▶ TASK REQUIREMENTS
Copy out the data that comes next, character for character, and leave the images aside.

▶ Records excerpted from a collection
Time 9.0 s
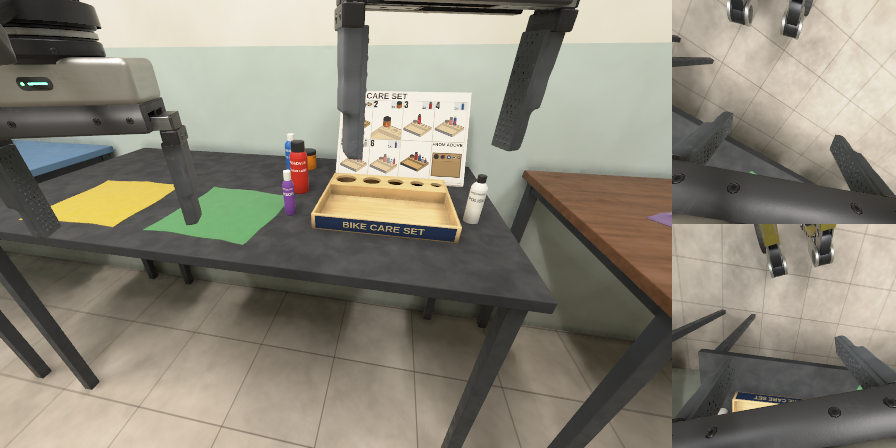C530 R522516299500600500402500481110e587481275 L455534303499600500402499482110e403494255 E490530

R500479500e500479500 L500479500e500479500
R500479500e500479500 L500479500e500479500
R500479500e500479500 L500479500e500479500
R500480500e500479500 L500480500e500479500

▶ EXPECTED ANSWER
Time 9.0 s
C530 R522516299500600500402500481110e587481275 L455534303499600500402499482110e403494255 E490530

R500479500e500479500 L500479500e500479500
R500479500e500479500 L500479500e500479500
R500479500e500479500 L500479500e500479500
R500480500e500479500 L500480500e500479500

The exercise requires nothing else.